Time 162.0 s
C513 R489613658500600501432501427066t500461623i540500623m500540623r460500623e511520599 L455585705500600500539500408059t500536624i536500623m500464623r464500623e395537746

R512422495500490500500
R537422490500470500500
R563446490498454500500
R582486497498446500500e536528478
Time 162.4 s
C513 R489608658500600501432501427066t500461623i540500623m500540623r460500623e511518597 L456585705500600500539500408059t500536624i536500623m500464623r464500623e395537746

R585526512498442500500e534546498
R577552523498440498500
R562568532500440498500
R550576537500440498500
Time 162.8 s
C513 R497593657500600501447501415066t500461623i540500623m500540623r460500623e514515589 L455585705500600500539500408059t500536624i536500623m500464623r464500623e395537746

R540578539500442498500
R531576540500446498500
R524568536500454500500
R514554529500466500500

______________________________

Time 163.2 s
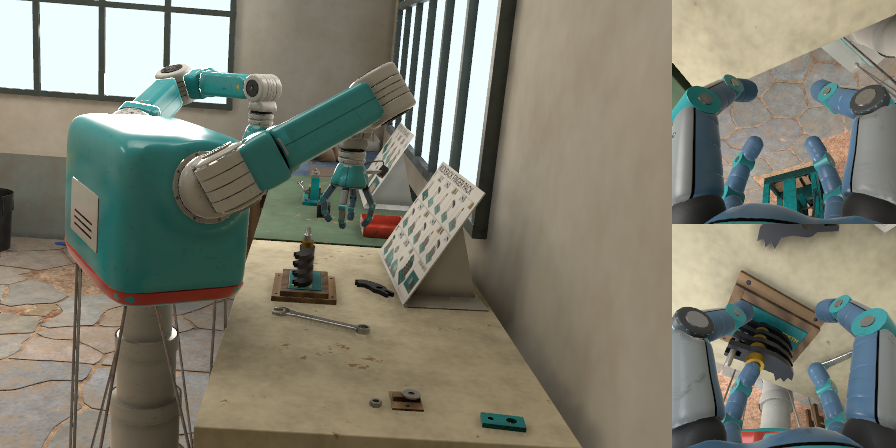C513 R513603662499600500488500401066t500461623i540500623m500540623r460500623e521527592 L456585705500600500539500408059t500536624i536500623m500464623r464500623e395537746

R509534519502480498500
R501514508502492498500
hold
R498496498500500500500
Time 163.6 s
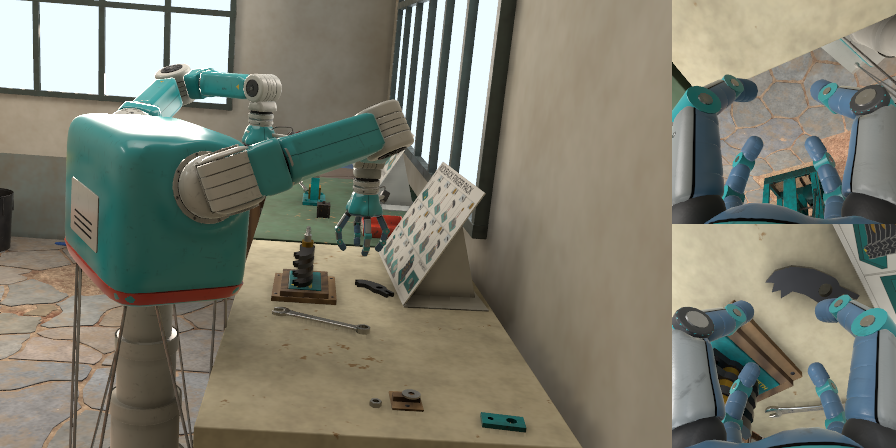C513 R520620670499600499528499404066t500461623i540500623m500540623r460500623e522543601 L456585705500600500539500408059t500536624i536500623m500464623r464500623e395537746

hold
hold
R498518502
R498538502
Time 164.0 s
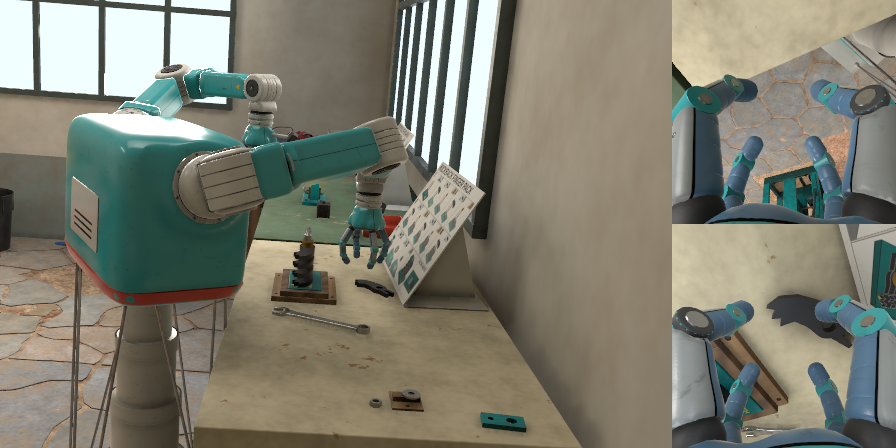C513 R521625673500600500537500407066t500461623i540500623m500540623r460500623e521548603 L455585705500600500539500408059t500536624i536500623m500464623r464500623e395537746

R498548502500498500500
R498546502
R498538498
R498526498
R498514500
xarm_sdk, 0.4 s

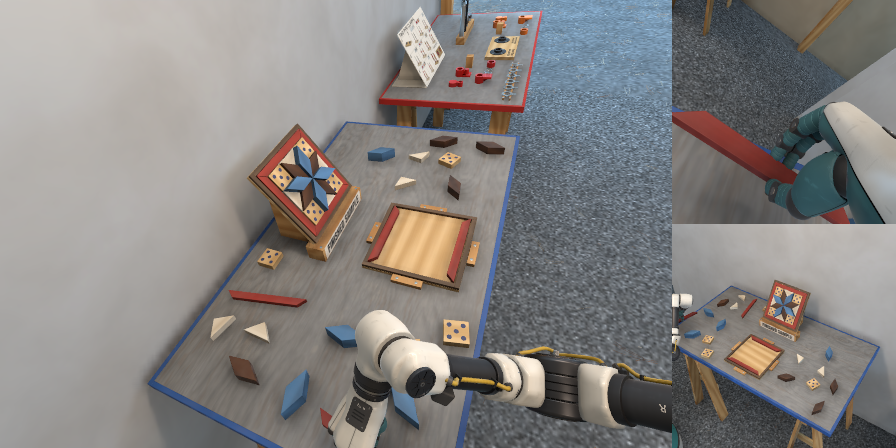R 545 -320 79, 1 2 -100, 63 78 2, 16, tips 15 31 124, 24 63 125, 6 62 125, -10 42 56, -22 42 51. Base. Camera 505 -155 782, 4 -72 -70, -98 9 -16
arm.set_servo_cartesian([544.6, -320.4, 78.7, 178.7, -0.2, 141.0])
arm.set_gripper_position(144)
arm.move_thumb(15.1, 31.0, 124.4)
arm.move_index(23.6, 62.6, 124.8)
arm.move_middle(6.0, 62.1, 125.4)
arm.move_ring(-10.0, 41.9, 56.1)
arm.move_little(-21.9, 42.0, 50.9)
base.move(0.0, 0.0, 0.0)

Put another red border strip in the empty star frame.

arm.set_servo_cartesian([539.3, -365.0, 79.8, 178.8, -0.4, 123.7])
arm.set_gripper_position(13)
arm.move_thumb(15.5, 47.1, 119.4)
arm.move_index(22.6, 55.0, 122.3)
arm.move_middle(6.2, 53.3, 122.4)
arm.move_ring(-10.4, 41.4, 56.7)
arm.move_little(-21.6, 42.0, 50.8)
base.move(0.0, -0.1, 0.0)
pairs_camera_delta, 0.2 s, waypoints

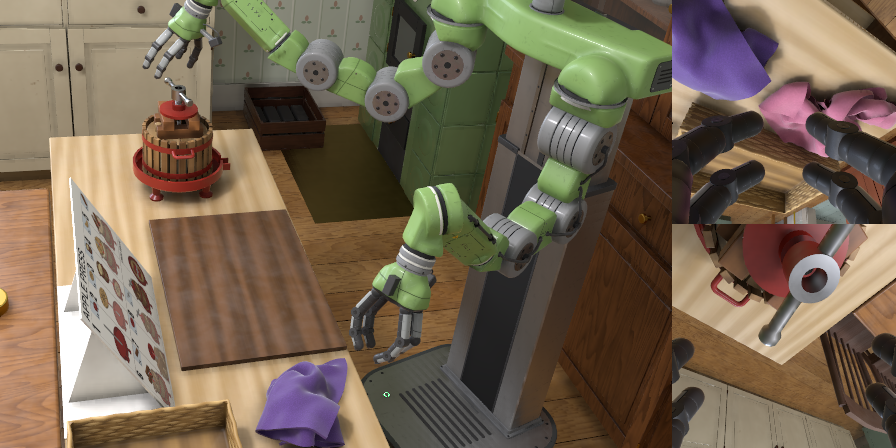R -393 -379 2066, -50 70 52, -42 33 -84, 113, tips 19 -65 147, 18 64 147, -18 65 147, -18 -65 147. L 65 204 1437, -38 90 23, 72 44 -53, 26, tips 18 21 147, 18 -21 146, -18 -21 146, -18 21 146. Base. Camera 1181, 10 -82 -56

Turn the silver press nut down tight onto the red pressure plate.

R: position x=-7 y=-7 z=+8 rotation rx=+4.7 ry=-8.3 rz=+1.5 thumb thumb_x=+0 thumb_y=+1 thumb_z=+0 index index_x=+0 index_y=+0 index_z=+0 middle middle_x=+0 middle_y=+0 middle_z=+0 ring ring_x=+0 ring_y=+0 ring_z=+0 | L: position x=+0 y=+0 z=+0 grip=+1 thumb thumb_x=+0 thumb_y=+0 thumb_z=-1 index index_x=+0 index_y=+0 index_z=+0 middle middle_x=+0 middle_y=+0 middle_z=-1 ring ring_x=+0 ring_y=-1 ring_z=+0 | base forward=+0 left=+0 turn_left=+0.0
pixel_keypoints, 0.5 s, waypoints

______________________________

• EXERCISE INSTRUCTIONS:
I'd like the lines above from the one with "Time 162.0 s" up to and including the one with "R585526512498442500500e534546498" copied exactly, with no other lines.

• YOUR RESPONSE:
Time 162.0 s
C513 R489613658500600501432501427066t500461623i540500623m500540623r460500623e511520599 L455585705500600500539500408059t500536624i536500623m500464623r464500623e395537746

R512422495500490500500
R537422490500470500500
R563446490498454500500
R582486497498446500500e536528478
Time 162.4 s
C513 R489608658500600501432501427066t500461623i540500623m500540623r460500623e511518597 L456585705500600500539500408059t500536624i536500623m500464623r464500623e395537746

R585526512498442500500e534546498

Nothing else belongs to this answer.